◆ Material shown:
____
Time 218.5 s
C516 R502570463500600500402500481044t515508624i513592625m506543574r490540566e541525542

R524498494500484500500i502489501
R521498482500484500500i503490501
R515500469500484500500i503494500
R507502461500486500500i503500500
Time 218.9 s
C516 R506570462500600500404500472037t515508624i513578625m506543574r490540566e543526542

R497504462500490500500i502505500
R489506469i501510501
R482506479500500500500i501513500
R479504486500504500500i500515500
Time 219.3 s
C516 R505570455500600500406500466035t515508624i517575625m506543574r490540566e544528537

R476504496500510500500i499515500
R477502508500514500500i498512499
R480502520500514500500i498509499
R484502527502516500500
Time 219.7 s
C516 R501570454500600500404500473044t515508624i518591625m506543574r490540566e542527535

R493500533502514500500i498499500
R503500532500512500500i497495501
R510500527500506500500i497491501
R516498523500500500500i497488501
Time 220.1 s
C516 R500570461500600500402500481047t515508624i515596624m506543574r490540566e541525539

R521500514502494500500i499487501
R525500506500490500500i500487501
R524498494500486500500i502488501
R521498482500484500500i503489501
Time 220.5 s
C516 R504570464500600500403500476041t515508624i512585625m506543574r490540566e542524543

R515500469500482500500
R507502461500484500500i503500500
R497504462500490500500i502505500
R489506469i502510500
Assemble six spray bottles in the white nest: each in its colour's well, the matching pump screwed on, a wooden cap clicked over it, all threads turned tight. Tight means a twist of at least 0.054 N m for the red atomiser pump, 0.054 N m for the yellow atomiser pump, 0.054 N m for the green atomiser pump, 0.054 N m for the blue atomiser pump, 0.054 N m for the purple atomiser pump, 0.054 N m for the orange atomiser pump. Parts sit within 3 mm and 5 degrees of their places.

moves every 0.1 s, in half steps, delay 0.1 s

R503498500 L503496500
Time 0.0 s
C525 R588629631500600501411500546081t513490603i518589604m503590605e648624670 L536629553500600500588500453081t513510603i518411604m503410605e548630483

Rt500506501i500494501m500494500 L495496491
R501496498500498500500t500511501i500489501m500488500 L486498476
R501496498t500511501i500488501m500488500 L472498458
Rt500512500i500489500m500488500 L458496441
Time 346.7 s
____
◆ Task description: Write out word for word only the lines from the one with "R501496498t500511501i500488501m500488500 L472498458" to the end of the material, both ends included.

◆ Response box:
R501496498t500511501i500488501m500488500 L472498458
Rt500512500i500489500m500488500 L458496441
Time 346.7 s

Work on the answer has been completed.